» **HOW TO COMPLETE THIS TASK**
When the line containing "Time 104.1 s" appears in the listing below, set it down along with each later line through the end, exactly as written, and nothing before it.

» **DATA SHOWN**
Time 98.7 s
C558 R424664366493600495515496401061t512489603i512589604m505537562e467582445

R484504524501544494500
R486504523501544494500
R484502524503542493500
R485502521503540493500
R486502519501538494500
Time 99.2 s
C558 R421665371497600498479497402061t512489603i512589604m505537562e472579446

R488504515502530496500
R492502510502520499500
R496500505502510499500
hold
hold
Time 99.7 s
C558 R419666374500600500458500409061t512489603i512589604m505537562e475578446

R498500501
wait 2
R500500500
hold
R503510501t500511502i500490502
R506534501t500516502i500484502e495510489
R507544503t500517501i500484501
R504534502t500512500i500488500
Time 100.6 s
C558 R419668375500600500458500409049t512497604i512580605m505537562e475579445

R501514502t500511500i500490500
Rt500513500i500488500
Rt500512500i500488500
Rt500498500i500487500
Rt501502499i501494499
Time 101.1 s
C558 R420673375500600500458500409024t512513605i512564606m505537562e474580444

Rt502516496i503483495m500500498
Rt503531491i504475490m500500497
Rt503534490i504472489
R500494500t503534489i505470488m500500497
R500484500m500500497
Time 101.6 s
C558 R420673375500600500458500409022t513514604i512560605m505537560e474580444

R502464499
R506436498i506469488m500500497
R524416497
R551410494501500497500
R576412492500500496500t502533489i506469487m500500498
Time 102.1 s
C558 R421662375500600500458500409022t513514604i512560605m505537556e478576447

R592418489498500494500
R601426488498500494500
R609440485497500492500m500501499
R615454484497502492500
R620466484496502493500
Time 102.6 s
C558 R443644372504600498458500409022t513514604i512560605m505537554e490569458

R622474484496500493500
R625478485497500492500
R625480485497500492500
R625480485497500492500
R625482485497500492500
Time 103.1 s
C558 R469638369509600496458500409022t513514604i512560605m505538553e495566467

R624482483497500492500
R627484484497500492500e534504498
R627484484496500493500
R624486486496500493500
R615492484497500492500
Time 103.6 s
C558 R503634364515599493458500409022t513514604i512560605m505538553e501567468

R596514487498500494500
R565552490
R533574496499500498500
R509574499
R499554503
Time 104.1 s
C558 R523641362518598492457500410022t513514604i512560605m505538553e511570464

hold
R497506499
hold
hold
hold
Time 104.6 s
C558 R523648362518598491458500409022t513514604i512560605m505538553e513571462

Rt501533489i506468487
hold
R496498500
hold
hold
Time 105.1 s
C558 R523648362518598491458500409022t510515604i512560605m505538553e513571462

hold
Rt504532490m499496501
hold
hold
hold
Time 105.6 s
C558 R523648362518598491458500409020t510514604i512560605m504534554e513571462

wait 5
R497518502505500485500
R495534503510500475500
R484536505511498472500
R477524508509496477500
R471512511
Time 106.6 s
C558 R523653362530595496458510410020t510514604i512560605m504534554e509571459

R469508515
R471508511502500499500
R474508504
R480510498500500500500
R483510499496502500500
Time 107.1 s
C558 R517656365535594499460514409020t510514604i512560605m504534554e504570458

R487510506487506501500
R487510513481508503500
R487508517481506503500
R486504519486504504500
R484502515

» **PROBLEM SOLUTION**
Time 104.1 s
C558 R523641362518598492457500410022t513514604i512560605m505538553e511570464

hold
R497506499
hold
hold
hold
Time 104.6 s
C558 R523648362518598491458500409022t513514604i512560605m505538553e513571462

Rt501533489i506468487
hold
R496498500
hold
hold
Time 105.1 s
C558 R523648362518598491458500409022t510515604i512560605m505538553e513571462

hold
Rt504532490m499496501
hold
hold
hold
Time 105.6 s
C558 R523648362518598491458500409020t510514604i512560605m504534554e513571462

wait 5
R497518502505500485500
R495534503510500475500
R484536505511498472500
R477524508509496477500
R471512511
Time 106.6 s
C558 R523653362530595496458510410020t510514604i512560605m504534554e509571459

R469508515
R471508511502500499500
R474508504
R480510498500500500500
R483510499496502500500
Time 107.1 s
C558 R517656365535594499460514409020t510514604i512560605m504534554e504570458

R487510506487506501500
R487510513481508503500
R487508517481506503500
R486504519486504504500
R484502515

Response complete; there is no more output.